8-K 1 w00568e8vk.htm FORM 8-K e8vk
 

UNITED STATES
SECURITIES AND EXCHANGE COMMISSION

 

WASHINGTON, D.C. 20549

FORM 8-K

CURRENT REPORT
FILED PURSUANT TO SECTION 13 OR 15(d) OF THE
SECURITIES EXCHANGE ACT OF 1934

Date of Report (Date of earliest event reported): June 17, 2004

INTERSTATE HOTELS & RESORTS, INC.

(Exact name of Registrant as specified in its charter)

         
DELAWARE   1-14331   52-2101815

 
(State or other jurisdiction   (Commission File   (IRS Employer
of incorporation)   Number)   Identification Number)

4501 N. Fairfax Drive
Arlington, Virginia 22203

(Address of principal executive offices)

Registrant’s telephone number, including area code: (703) 387-3100

N/A
(Former name or former address, if changed since last report)

 


 

ITEM 5- OTHER EVENTS

Interstate Hotels & Resorts, Inc. wishes to disclose the following information to its shareholders:

On June 17, 2004, we completed the disposal of BridgeStreet Canada, Inc., the owner of our corporate housing operation in Toronto (“Toronto operation”).

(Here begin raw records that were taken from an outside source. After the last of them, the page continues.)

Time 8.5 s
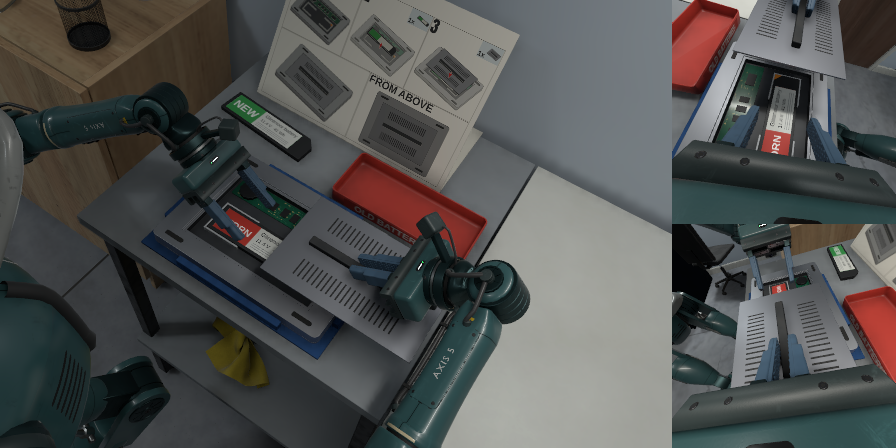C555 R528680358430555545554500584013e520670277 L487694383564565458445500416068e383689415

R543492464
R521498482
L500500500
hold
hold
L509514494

In accordance with U.S. generally accepted accounting principles, the results of the Toronto operation were presented in our continuing operations for all applicable fiscal years included in our Annual Report on Form 10-K, for the fiscal year ended December 31, 2003, filed with the Securities and Exchange Commission (“SEC”) on March 10, 2004. We filed an amendment to our Form 10-K on Form 10-K/A on March 31, 2004, solely for the purpose of filing the financial statements of our significant unconsolidated joint ventures. In accordance with Statement of Financial Accounting Standard No. 144, “Accounting for the Impairment or Disposal of Long-Lived Assets,” we reported the results of the Toronto operation as discontinued operations in our Form 10-Q for the quarter ended June 30, 2004. The following information (which is attached as exhibits hereto and incorporated by reference herein), which was originally presented in our Annual Report on Form 10-K, reflecting the results of operations for the Toronto operation as continuing operations, has been revised to reflect the Toronto operation as discontinued operations:

  Selected Financial Data for each of the years in the five year period ended December 31, 2003;

  Management’s Discussion and Analysis of Financial Condition and Results of Operations (“MD&A”) for each of the years in the three year period ended December 31, 2003; and

  Revised Consolidated Financial Statements as of December 31 2003 and 2002 and for each of the years in the three year period ended December 31, 2003. The subsequent event footnote to the financial statements now includes reference to all material events which have occurred since March 10, 2004.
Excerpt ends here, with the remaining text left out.